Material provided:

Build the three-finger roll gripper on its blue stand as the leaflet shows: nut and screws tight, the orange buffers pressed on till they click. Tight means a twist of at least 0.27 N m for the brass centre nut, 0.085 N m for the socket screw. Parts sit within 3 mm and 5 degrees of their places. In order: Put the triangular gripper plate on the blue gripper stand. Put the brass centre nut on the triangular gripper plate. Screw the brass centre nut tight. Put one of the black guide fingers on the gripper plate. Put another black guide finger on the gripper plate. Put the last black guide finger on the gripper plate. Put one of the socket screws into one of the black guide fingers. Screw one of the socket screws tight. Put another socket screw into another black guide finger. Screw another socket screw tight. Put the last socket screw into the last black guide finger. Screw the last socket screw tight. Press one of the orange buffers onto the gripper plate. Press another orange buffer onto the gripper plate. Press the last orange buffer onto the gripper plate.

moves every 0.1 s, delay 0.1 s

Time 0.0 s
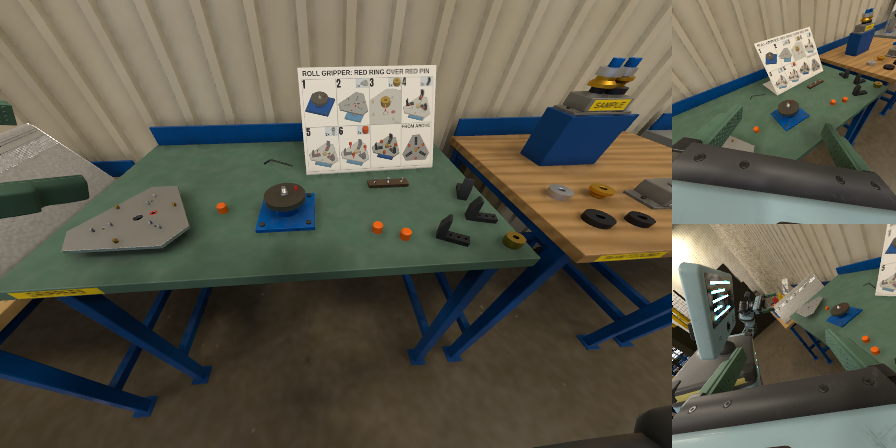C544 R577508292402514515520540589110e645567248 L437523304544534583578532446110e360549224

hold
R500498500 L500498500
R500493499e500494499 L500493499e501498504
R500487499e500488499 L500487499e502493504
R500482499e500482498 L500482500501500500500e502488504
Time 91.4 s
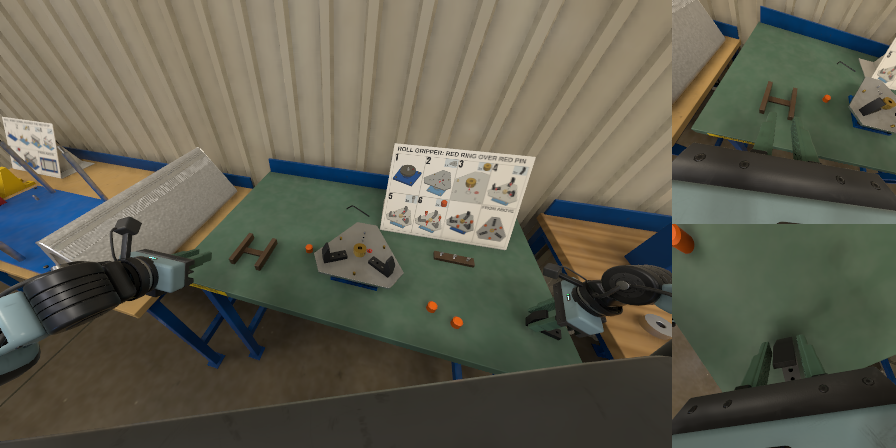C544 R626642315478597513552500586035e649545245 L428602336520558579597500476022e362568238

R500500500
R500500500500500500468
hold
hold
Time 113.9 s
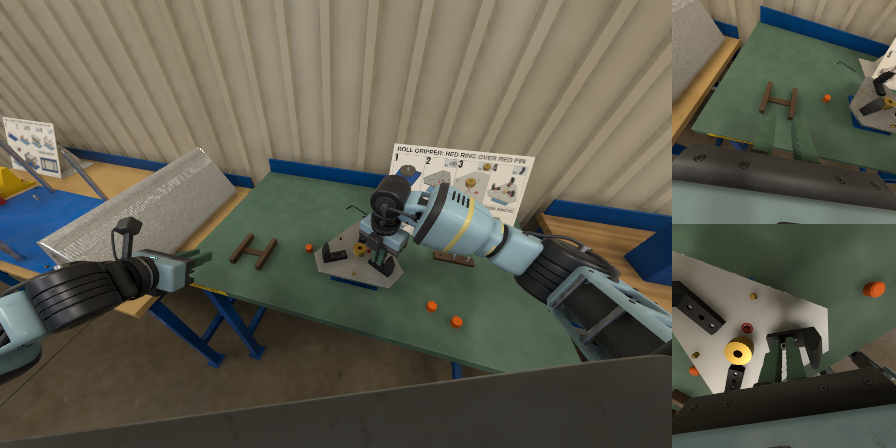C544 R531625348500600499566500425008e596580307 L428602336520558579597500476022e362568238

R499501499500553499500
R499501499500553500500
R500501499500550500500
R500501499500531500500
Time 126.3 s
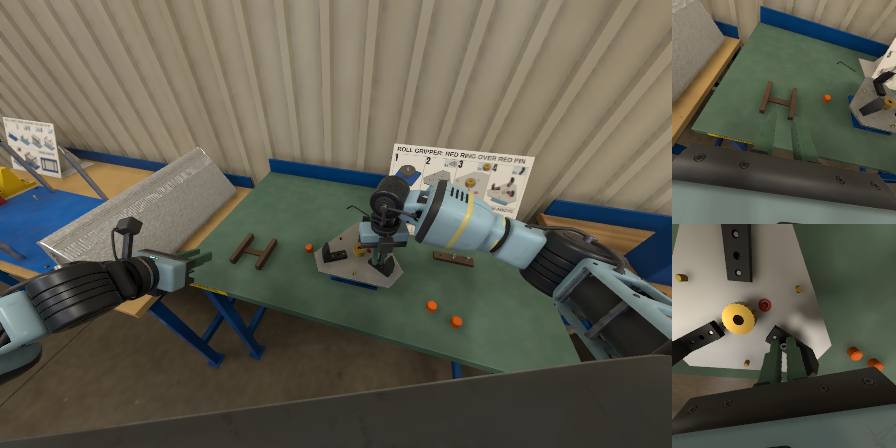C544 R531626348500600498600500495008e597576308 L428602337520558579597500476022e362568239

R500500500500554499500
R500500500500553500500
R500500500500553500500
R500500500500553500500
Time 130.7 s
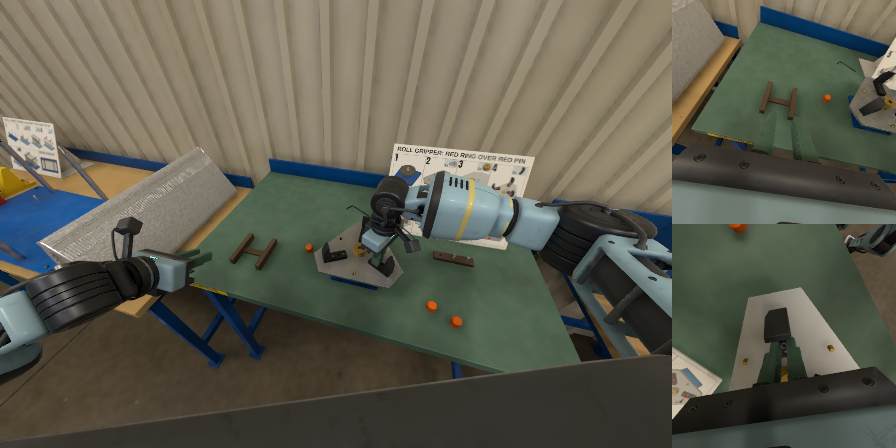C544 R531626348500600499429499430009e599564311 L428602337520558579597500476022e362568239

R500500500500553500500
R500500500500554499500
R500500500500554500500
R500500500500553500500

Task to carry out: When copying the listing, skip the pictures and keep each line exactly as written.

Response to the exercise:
Build the three-finger roll gripper on its blue stand as the leaflet shows: nut and screws tight, the orange buffers pressed on till they click. Tight means a twist of at least 0.27 N m for the brass centre nut, 0.085 N m for the socket screw. Parts sit within 3 mm and 5 degrees of their places. In order: Put the triangular gripper plate on the blue gripper stand. Put the brass centre nut on the triangular gripper plate. Screw the brass centre nut tight. Put one of the black guide fingers on the gripper plate. Put another black guide finger on the gripper plate. Put the last black guide finger on the gripper plate. Put one of the socket screws into one of the black guide fingers. Screw one of the socket screws tight. Put another socket screw into another black guide finger. Screw another socket screw tight. Put the last socket screw into the last black guide finger. Screw the last socket screw tight. Press one of the orange buffers onto the gripper plate. Press another orange buffer onto the gripper plate. Press the last orange buffer onto the gripper plate.

moves every 0.1 s, delay 0.1 s

Time 0.0 s
C544 R577508292402514515520540589110e645567248 L437523304544534583578532446110e360549224

hold
R500498500 L500498500
R500493499e500494499 L500493499e501498504
R500487499e500488499 L500487499e502493504
R500482499e500482498 L500482500501500500500e502488504
Time 91.4 s
C544 R626642315478597513552500586035e649545245 L428602336520558579597500476022e362568238

R500500500
R500500500500500500468
hold
hold
Time 113.9 s
C544 R531625348500600499566500425008e596580307 L428602336520558579597500476022e362568238

R499501499500553499500
R499501499500553500500
R500501499500550500500
R500501499500531500500
Time 126.3 s
C544 R531626348500600498600500495008e597576308 L428602337520558579597500476022e362568239

R500500500500554499500
R500500500500553500500
R500500500500553500500
R500500500500553500500
Time 130.7 s
C544 R531626348500600499429499430009e599564311 L428602337520558579597500476022e362568239

R500500500500553500500
R500500500500554499500
R500500500500554500500
R500500500500553500500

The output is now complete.